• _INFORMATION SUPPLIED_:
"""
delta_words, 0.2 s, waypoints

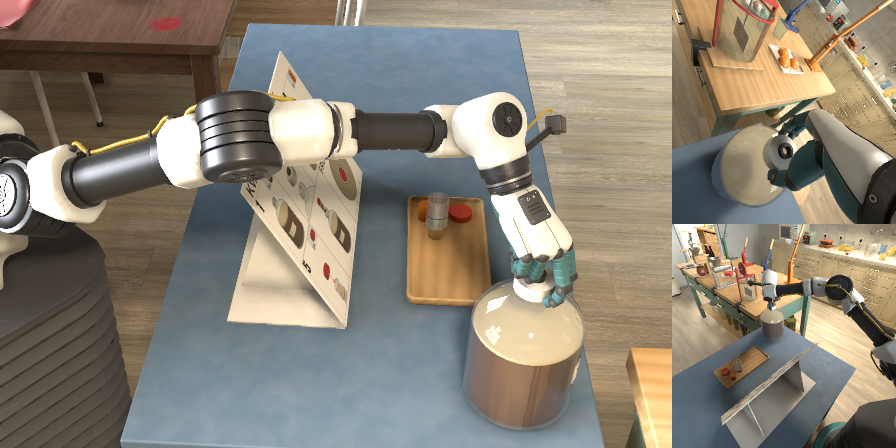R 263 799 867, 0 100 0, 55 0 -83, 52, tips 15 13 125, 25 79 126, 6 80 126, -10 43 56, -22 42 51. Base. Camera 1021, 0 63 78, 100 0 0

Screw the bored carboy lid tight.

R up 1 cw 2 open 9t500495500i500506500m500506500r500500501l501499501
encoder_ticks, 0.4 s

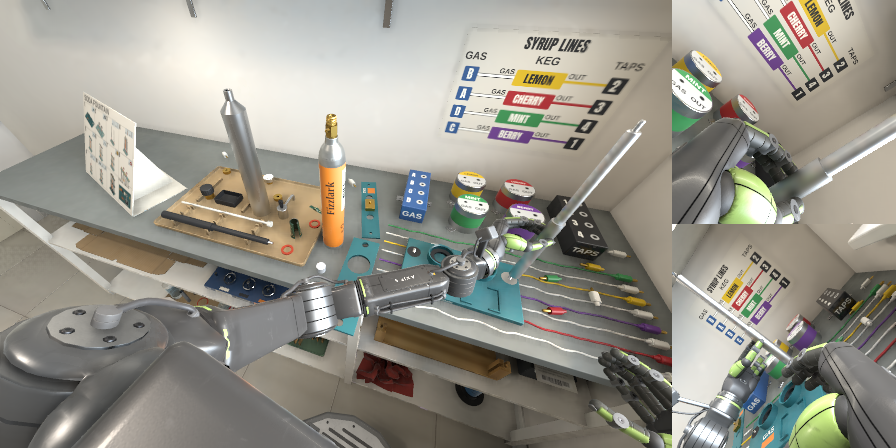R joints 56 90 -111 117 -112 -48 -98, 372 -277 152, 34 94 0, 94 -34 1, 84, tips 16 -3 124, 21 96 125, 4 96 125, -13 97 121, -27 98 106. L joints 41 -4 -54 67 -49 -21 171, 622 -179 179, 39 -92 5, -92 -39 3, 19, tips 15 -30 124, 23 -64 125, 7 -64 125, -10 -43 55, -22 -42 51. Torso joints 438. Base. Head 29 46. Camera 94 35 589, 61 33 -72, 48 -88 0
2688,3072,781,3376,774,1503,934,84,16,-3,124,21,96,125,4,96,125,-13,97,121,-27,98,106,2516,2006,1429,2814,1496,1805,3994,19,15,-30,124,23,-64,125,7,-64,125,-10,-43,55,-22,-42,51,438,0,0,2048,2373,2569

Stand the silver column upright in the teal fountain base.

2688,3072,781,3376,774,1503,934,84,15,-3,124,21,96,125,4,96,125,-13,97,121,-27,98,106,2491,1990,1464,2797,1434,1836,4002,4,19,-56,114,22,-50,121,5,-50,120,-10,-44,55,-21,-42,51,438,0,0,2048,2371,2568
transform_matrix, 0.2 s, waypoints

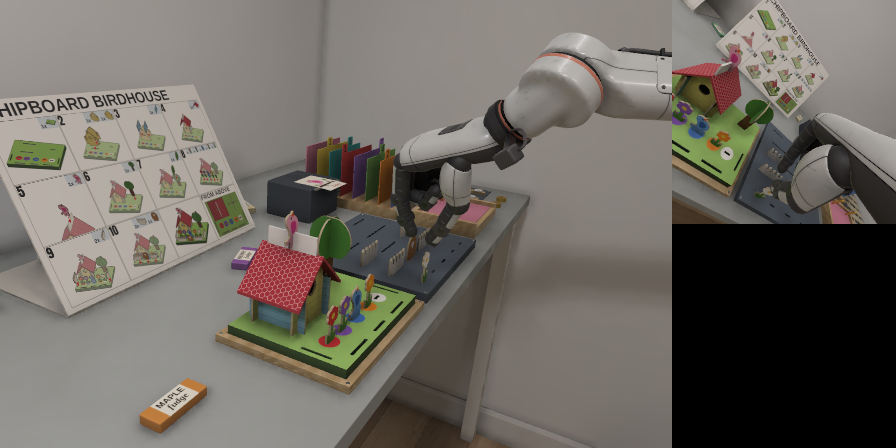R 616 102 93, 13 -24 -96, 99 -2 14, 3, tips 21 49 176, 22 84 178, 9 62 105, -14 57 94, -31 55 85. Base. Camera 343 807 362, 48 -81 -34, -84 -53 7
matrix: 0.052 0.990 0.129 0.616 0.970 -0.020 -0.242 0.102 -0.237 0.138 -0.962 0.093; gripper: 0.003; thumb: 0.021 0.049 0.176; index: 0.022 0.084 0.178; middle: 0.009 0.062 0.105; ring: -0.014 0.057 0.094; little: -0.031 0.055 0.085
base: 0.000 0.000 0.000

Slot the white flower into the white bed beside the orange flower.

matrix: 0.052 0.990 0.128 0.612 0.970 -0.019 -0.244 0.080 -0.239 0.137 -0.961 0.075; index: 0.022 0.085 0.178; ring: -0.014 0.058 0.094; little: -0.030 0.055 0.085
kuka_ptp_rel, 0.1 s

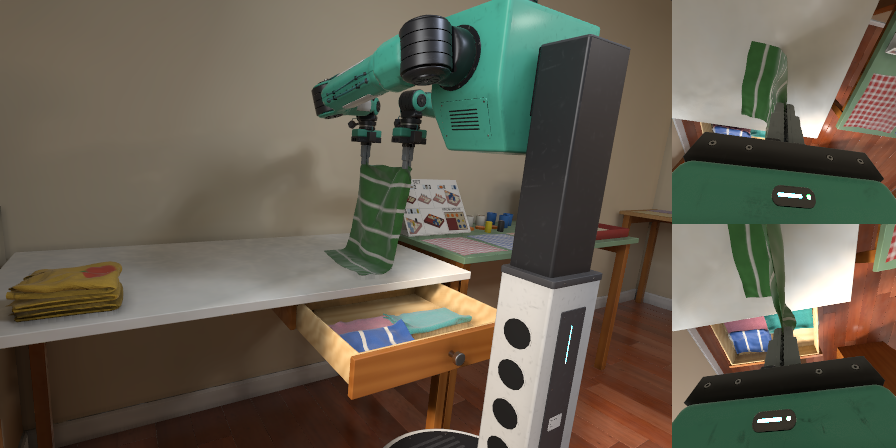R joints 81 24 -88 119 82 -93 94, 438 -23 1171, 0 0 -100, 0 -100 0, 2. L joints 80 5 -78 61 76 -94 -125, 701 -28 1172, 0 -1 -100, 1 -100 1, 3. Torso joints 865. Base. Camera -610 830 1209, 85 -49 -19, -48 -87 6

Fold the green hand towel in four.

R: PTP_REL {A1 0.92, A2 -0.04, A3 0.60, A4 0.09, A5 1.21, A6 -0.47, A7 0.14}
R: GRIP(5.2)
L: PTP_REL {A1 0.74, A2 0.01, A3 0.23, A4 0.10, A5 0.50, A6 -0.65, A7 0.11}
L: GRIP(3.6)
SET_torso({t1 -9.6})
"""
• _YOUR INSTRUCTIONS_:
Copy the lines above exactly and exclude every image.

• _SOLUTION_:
delta_words, 0.2 s, waypoints

R 263 799 867, 0 100 0, 55 0 -83, 52, tips 15 13 125, 25 79 126, 6 80 126, -10 43 56, -22 42 51. Base. Camera 1021, 0 63 78, 100 0 0

Screw the bored carboy lid tight.

R up 1 cw 2 open 9t500495500i500506500m500506500r500500501l501499501
encoder_ticks, 0.4 s

R joints 56 90 -111 117 -112 -48 -98, 372 -277 152, 34 94 0, 94 -34 1, 84, tips 16 -3 124, 21 96 125, 4 96 125, -13 97 121, -27 98 106. L joints 41 -4 -54 67 -49 -21 171, 622 -179 179, 39 -92 5, -92 -39 3, 19, tips 15 -30 124, 23 -64 125, 7 -64 125, -10 -43 55, -22 -42 51. Torso joints 438. Base. Head 29 46. Camera 94 35 589, 61 33 -72, 48 -88 0
2688,3072,781,3376,774,1503,934,84,16,-3,124,21,96,125,4,96,125,-13,97,121,-27,98,106,2516,2006,1429,2814,1496,1805,3994,19,15,-30,124,23,-64,125,7,-64,125,-10,-43,55,-22,-42,51,438,0,0,2048,2373,2569

Stand the silver column upright in the teal fountain base.

2688,3072,781,3376,774,1503,934,84,15,-3,124,21,96,125,4,96,125,-13,97,121,-27,98,106,2491,1990,1464,2797,1434,1836,4002,4,19,-56,114,22,-50,121,5,-50,120,-10,-44,55,-21,-42,51,438,0,0,2048,2371,2568
transform_matrix, 0.2 s, waypoints

R 616 102 93, 13 -24 -96, 99 -2 14, 3, tips 21 49 176, 22 84 178, 9 62 105, -14 57 94, -31 55 85. Base. Camera 343 807 362, 48 -81 -34, -84 -53 7
matrix: 0.052 0.990 0.129 0.616 0.970 -0.020 -0.242 0.102 -0.237 0.138 -0.962 0.093; gripper: 0.003; thumb: 0.021 0.049 0.176; index: 0.022 0.084 0.178; middle: 0.009 0.062 0.105; ring: -0.014 0.057 0.094; little: -0.031 0.055 0.085
base: 0.000 0.000 0.000

Slot the white flower into the white bed beside the orange flower.

matrix: 0.052 0.990 0.128 0.612 0.970 -0.019 -0.244 0.080 -0.239 0.137 -0.961 0.075; index: 0.022 0.085 0.178; ring: -0.014 0.058 0.094; little: -0.030 0.055 0.085
kuka_ptp_rel, 0.1 s

R joints 81 24 -88 119 82 -93 94, 438 -23 1171, 0 0 -100, 0 -100 0, 2. L joints 80 5 -78 61 76 -94 -125, 701 -28 1172, 0 -1 -100, 1 -100 1, 3. Torso joints 865. Base. Camera -610 830 1209, 85 -49 -19, -48 -87 6

Fold the green hand towel in four.

R: PTP_REL {A1 0.92, A2 -0.04, A3 0.60, A4 0.09, A5 1.21, A6 -0.47, A7 0.14}
R: GRIP(5.2)
L: PTP_REL {A1 0.74, A2 0.01, A3 0.23, A4 0.10, A5 0.50, A6 -0.65, A7 0.11}
L: GRIP(3.6)
SET_torso({t1 -9.6})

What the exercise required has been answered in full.